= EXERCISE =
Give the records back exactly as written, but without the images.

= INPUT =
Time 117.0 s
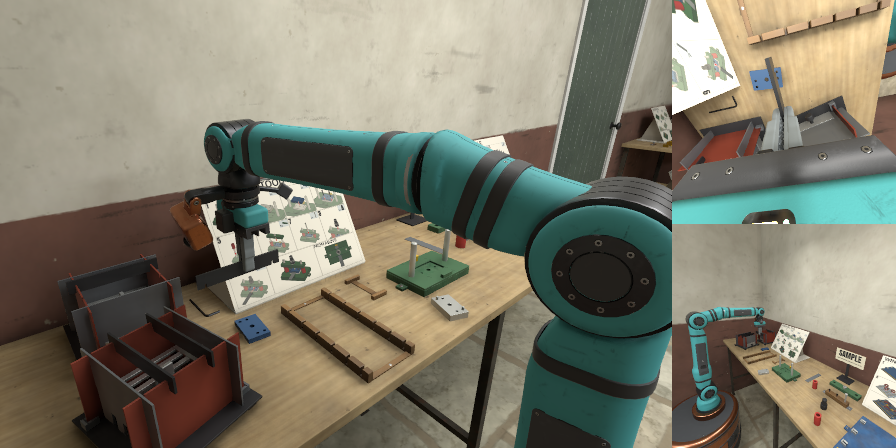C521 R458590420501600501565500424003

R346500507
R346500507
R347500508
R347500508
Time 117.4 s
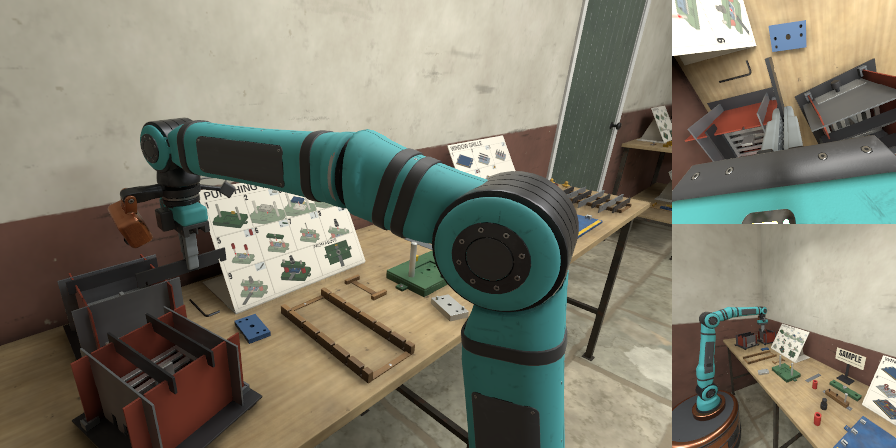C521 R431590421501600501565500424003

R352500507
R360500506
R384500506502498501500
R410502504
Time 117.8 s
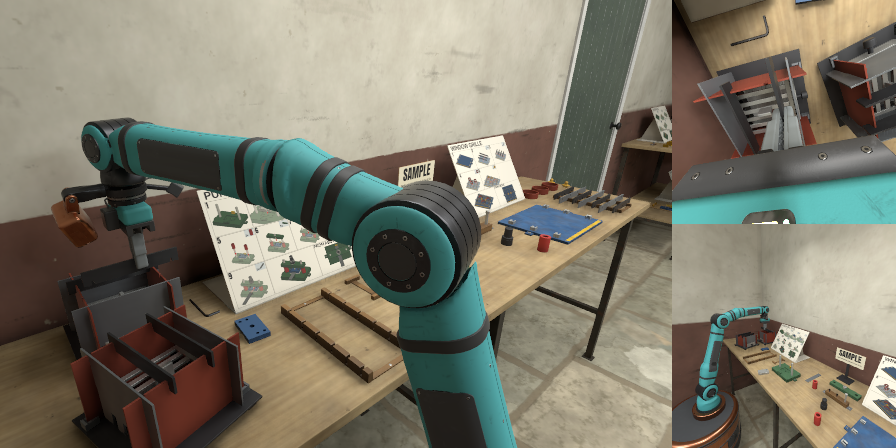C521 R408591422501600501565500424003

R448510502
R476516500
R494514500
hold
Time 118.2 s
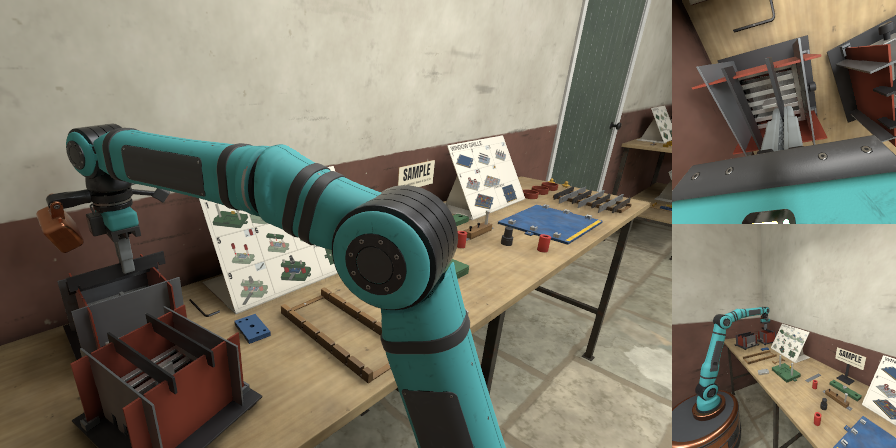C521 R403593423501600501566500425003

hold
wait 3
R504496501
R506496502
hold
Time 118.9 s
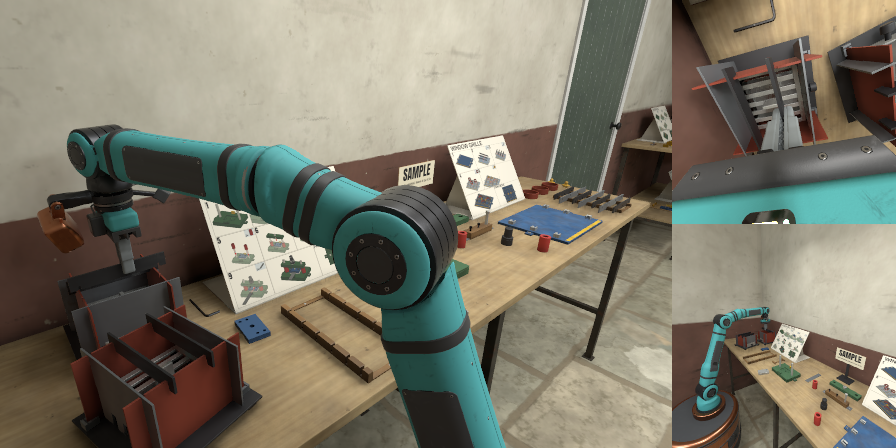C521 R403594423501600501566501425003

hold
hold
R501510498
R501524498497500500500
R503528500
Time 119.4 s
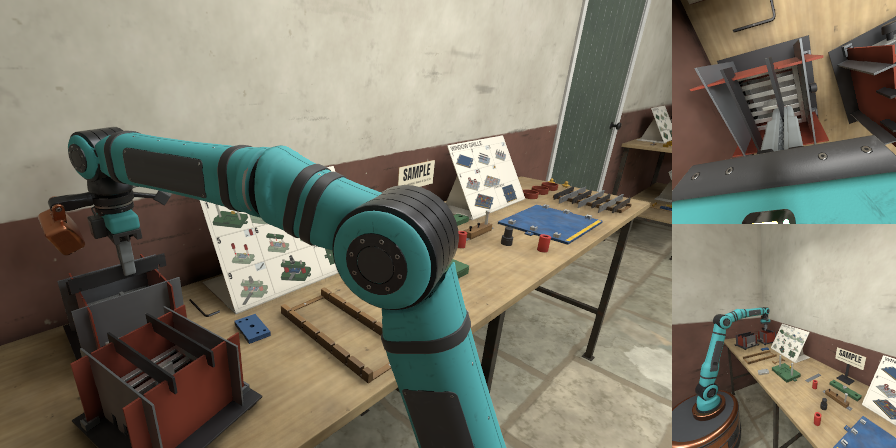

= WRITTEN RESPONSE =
Time 117.0 s
C521 R458590420501600501565500424003

R346500507
R346500507
R347500508
R347500508
Time 117.4 s
C521 R431590421501600501565500424003

R352500507
R360500506
R384500506502498501500
R410502504
Time 117.8 s
C521 R408591422501600501565500424003

R448510502
R476516500
R494514500
hold
Time 118.2 s
C521 R403593423501600501566500425003

hold
wait 3
R504496501
R506496502
hold
Time 118.9 s
C521 R403594423501600501566501425003

hold
hold
R501510498
R501524498497500500500
R503528500
Time 119.4 s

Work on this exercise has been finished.